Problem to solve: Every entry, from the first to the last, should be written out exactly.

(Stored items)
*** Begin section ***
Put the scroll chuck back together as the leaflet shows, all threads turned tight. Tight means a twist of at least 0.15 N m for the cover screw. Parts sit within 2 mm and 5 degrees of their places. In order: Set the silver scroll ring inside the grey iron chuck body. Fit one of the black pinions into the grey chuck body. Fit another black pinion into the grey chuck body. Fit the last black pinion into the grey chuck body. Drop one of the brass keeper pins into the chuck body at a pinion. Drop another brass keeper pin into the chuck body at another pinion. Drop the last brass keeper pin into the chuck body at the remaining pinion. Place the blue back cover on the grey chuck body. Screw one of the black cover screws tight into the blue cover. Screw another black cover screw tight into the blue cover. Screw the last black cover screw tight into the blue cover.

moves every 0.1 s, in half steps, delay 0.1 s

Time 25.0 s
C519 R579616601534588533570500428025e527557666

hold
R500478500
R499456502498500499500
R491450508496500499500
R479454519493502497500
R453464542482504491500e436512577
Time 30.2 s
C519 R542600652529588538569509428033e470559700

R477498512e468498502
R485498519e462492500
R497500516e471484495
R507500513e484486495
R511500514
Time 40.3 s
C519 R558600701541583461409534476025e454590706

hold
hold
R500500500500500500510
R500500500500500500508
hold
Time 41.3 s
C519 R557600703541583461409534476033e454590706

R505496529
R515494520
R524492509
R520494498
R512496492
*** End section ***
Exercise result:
Put the scroll chuck back together as the leaflet shows, all threads turned tight. Tight means a twist of at least 0.15 N m for the cover screw. Parts sit within 2 mm and 5 degrees of their places. In order: Set the silver scroll ring inside the grey iron chuck body. Fit one of the black pinions into the grey chuck body. Fit another black pinion into the grey chuck body. Fit the last black pinion into the grey chuck body. Drop one of the brass keeper pins into the chuck body at a pinion. Drop another brass keeper pin into the chuck body at another pinion. Drop the last brass keeper pin into the chuck body at the remaining pinion. Place the blue back cover on the grey chuck body. Screw one of the black cover screws tight into the blue cover. Screw another black cover screw tight into the blue cover. Screw the last black cover screw tight into the blue cover.

moves every 0.1 s, in half steps, delay 0.1 s

Time 25.0 s
C519 R579616601534588533570500428025e527557666

hold
R500478500
R499456502498500499500
R491450508496500499500
R479454519493502497500
R453464542482504491500e436512577
Time 30.2 s
C519 R542600652529588538569509428033e470559700

R477498512e468498502
R485498519e462492500
R497500516e471484495
R507500513e484486495
R511500514
Time 40.3 s
C519 R558600701541583461409534476025e454590706

hold
hold
R500500500500500500510
R500500500500500500508
hold
Time 41.3 s
C519 R557600703541583461409534476033e454590706

R505496529
R515494520
R524492509
R520494498
R512496492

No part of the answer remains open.